A crypto trader has become the biggest hit by bad actors this month so far losing $1.28 million in crypto assets to a malicious permit transaction.
The loss of the assets is the latest episode in the Phishing pandemic sweeping across the industry.
The unfortunate development was picked up by Blockchain Analytics firm Peckshield alerts on Oct 14. Peckshield confirmed that the cryptocurrency investor lost 108 billion PEPE, 73.8 million APU, and 165,000 MSTR tokens after getting tricked into signing a phishing permit signature transaction.
Peckshield alerts shared there findings on the development on their X page.
“ #PeckShieldAlert The address 0xb0b8…40c7 has been drained of ~$1.28M worth of cryptos, including 108B $PEPE, 73.8M $APU, and 165K $MSTR, after signing a #phishing permit signature. The #phishing address #Fake_Phishing442846 is linked to the scammers who drained $32M worth of Spark Wrapped Ethereum tokens ($spWETH) 2 weeks ago” Peckshield Tweeted
The kind of malicious attack experienced by the trader is called an approval phishing attack which transfers control of a victim’s wallet to the attacker, allowing scammers to drain the stored assets.
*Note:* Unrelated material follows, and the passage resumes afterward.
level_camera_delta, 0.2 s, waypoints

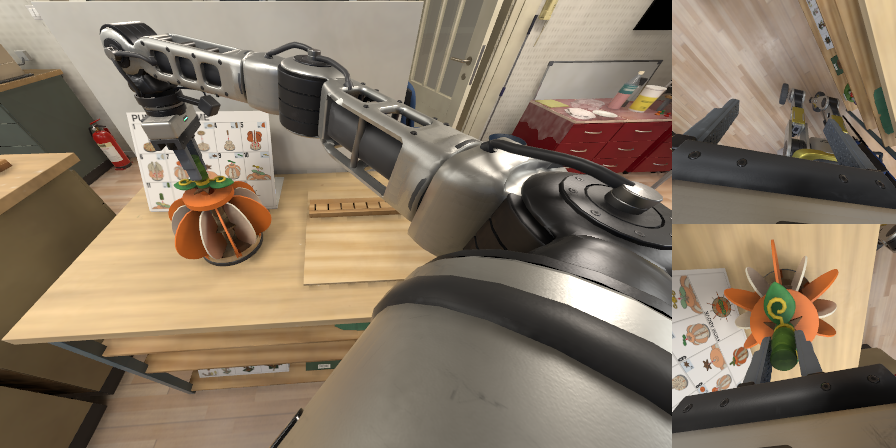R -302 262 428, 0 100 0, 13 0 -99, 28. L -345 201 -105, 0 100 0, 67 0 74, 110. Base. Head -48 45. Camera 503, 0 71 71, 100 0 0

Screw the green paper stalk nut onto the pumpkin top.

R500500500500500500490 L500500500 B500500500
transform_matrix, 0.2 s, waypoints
In the trader’s case his wallet identified by “0xb0b..40c7,” lost roughly $1.2 million worth of cryptocurrencies across six transactions within a few minutes, with the stolen assets distributed across multiple addresses controlled by the attackers.
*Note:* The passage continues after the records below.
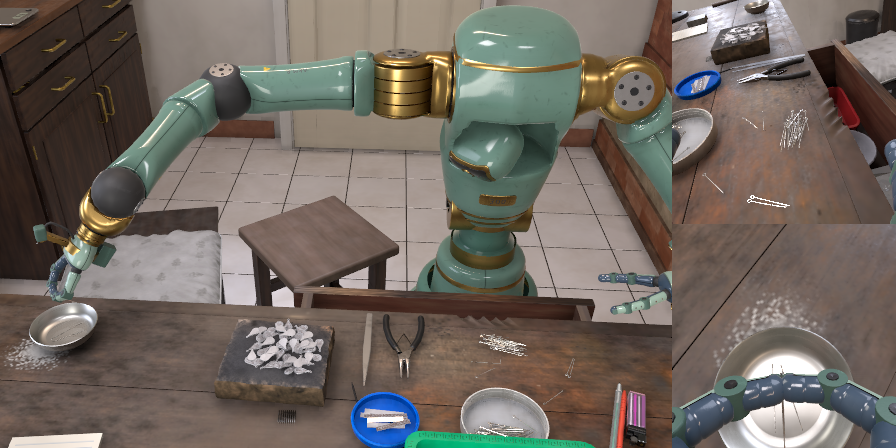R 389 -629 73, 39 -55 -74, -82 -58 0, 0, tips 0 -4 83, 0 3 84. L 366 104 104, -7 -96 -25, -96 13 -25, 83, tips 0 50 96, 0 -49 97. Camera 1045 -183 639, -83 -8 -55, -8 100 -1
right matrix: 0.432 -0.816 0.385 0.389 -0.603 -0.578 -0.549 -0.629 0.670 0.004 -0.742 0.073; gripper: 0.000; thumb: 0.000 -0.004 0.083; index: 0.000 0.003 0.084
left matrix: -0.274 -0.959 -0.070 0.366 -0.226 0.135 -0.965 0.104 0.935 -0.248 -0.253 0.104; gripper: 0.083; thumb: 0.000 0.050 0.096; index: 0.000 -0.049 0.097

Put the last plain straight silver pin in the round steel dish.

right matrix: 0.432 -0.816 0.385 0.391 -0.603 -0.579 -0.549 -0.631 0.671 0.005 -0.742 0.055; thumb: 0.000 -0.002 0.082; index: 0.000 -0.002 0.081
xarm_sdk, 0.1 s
One of the bad actor addresses, labeled as “Fake_Phishing442846”, was involved in a separate attack two weeks ago with the affected wallet losing over $32 million worth of spWETH tokens after signing a similar malicious transaction.
Inferno Drainer
Arkham Intelligence another Blockchain intelligence firm reporting on the event confirmed that the attack was carried out using Inferno drainer a multichain cryptocurrency scam service provider.
The Inferno Drainer was created solely to cater to Bad actors in the crypto industry and have been heavily criticized for its role in phishing scams.
Till this date, Inferno Drainer has targeted several crypto-related projects, managing to steal over $230 million from over 200,000 victims per Dune analytics data. On Nov. 26, 2023, the developers announced plans to sunset the service indefinitely. But later in 2024 the service was brought back due to high demand from its customers.
What to Know
- Inferno Drainer is a subscription-based phishing-as-a-service tool that allows criminals to create malicious websites and applications to trick users into signing over control of their wallets. The developers charge scammers 30% for making phishing websites and another 20% for each successful attack.
- According to an August report by Chainalysis, Phishing attacks are directly responsible for the loss of over $2.7 billion since 2021.